Wednesday, December 23, 2009

12-23-09 runaway optimist before CHRISTmas

Four things before the best night of my year completed this odd day.

I miss Jake, I want Jake, I need Jake. I dreamt of him last night as blurred as I can’t remember. I felt so desperate to see or just talk to him. Not considering that I have nothing to do today; I’ve been online the whole day. I even slept in front of my computer and constantly wake up when the sound of an online person in YM pops out. All day, there was a blank presence of Jake. I guess he was busy or going somewhere for tomorrow’s event. And I’m guessing I may not be able to talk to him for a few days. Hmm, I’ll just make myself excited for next year to finally see him again.

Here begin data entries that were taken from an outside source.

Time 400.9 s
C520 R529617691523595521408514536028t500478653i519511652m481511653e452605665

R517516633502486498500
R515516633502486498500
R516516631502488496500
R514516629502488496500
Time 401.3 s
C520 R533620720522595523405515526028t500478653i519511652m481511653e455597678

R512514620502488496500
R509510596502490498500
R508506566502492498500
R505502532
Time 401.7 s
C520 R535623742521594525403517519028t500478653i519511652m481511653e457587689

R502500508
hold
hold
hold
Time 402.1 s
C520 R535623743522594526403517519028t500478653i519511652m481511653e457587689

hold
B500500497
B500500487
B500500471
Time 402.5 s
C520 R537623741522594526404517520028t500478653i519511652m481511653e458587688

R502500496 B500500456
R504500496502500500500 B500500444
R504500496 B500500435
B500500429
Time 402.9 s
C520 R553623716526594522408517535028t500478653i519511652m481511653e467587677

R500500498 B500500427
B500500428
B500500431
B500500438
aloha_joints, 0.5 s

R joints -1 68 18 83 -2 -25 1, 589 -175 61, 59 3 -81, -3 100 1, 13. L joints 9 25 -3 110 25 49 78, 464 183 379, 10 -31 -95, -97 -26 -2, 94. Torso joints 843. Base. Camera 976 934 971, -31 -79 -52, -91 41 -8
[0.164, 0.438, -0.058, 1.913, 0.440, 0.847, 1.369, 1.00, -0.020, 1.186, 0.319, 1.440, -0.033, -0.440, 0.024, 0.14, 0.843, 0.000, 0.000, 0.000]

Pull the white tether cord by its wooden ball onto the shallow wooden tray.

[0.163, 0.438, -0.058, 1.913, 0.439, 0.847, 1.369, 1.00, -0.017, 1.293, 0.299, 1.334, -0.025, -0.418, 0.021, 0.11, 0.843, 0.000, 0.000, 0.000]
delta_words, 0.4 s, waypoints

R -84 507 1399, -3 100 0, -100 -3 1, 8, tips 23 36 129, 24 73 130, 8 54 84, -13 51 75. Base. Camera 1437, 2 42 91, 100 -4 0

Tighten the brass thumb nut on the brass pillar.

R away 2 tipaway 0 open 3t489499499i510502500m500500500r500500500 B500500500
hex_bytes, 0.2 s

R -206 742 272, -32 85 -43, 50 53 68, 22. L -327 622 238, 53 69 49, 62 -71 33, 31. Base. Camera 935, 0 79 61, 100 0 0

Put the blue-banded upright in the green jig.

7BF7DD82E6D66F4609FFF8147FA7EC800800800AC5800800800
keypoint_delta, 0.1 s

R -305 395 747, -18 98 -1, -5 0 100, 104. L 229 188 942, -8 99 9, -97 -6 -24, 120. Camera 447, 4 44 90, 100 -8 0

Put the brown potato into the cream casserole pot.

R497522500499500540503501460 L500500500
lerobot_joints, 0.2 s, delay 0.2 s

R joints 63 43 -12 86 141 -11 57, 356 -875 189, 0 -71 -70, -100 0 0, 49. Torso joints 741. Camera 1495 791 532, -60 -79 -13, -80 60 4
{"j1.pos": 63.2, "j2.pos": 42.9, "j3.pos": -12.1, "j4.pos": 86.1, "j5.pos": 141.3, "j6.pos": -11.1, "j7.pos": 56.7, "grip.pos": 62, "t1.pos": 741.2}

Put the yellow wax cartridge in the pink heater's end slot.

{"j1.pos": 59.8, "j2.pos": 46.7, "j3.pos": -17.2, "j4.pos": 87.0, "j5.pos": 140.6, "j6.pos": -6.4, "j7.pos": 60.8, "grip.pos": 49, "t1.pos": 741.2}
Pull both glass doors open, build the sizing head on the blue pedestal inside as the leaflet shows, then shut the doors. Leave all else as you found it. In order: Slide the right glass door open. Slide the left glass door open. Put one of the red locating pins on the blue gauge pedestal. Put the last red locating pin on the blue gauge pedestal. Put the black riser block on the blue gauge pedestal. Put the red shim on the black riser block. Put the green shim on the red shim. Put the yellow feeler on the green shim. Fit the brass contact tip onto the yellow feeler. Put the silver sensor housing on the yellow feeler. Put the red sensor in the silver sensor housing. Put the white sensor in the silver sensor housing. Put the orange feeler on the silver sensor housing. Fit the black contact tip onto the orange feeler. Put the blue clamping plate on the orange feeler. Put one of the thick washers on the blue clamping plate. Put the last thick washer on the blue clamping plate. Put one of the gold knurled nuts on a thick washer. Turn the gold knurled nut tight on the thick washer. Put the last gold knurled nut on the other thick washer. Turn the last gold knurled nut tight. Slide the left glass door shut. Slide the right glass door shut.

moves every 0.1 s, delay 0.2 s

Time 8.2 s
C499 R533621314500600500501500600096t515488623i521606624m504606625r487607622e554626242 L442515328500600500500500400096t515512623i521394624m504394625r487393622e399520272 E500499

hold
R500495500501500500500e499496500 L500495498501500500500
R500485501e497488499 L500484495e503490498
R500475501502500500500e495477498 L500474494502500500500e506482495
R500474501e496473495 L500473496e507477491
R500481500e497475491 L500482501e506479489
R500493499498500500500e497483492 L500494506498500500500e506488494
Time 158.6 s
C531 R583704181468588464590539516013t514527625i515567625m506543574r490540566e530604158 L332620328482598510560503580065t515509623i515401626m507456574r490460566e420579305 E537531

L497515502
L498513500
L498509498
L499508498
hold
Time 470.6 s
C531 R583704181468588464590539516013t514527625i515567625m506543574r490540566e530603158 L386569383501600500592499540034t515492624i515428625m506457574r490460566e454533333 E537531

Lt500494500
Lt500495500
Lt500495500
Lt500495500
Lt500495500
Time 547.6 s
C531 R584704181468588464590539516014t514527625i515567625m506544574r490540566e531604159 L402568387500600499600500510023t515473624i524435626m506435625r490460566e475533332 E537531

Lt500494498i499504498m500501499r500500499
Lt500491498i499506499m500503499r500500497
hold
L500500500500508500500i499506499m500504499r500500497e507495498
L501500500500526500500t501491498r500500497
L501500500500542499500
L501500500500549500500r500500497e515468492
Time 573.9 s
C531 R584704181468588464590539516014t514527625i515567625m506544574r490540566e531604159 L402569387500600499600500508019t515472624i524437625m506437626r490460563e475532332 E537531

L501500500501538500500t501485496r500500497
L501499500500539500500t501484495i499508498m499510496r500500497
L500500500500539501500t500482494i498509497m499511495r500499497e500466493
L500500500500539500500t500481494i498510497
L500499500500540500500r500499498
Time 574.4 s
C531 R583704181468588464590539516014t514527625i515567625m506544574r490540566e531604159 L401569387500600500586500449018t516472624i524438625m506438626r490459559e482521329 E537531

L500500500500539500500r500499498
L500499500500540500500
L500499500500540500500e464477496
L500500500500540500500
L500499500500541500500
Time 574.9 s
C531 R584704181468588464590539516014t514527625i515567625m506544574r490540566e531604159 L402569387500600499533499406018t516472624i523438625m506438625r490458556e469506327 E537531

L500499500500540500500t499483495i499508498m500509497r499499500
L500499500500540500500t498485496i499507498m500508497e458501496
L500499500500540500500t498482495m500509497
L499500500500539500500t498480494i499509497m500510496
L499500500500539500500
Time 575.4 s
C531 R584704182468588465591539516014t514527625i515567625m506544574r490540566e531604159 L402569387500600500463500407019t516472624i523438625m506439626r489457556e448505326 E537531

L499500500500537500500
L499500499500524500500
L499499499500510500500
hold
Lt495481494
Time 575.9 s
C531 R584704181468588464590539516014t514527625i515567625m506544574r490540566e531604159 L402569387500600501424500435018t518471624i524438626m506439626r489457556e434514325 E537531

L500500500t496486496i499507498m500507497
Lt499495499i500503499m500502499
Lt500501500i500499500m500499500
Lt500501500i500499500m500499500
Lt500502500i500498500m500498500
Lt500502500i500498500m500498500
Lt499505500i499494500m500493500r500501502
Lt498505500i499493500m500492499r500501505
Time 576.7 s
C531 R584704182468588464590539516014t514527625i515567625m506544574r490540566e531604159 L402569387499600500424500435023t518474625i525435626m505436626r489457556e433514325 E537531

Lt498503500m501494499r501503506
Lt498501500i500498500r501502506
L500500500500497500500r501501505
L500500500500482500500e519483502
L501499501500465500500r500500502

Excited about CHRISTmas, but how, where and who will I be with to celebrate it? I never thought we’ll have to leave to manila before sunrise. I woke up looking at myself in the scene of the famous “Home Alone” movie. I called them and they still thought I’ll be going with Tita to Rizal, not just to have Christmas with Ralph (which they don’t know and Jake won’t allow so I decided to forfeit), but to visit some if the relatives there. They said they’ll be back tomorrow but it seemed impossible for us to celebrate it here looking at the refrigerator and the grocery bin empty or CHRISTmas. I was scared I’ll be celebrating this alone. I am and still the most excited person for CHRISTmas. With these things bothering me WON’T stop me from anticipating His Birthday. Besides, we don’t call prayer powerful if its for nothing. Faith!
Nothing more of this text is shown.